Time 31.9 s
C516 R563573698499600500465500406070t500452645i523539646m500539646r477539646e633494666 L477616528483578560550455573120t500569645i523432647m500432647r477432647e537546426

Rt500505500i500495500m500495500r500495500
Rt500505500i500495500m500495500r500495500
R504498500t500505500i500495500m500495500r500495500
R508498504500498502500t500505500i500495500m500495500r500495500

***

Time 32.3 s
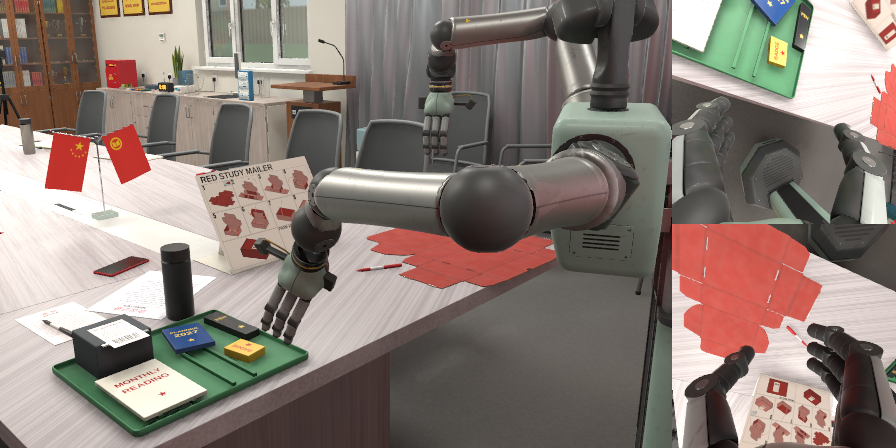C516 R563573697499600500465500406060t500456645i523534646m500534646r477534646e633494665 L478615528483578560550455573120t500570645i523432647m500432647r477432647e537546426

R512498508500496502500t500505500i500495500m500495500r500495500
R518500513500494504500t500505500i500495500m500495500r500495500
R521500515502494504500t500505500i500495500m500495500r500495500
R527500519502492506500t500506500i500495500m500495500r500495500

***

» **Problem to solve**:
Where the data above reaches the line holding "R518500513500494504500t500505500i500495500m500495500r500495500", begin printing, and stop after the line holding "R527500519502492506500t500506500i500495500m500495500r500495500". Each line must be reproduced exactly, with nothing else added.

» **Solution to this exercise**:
R518500513500494504500t500505500i500495500m500495500r500495500
R521500515502494504500t500505500i500495500m500495500r500495500
R527500519502492506500t500506500i500495500m500495500r500495500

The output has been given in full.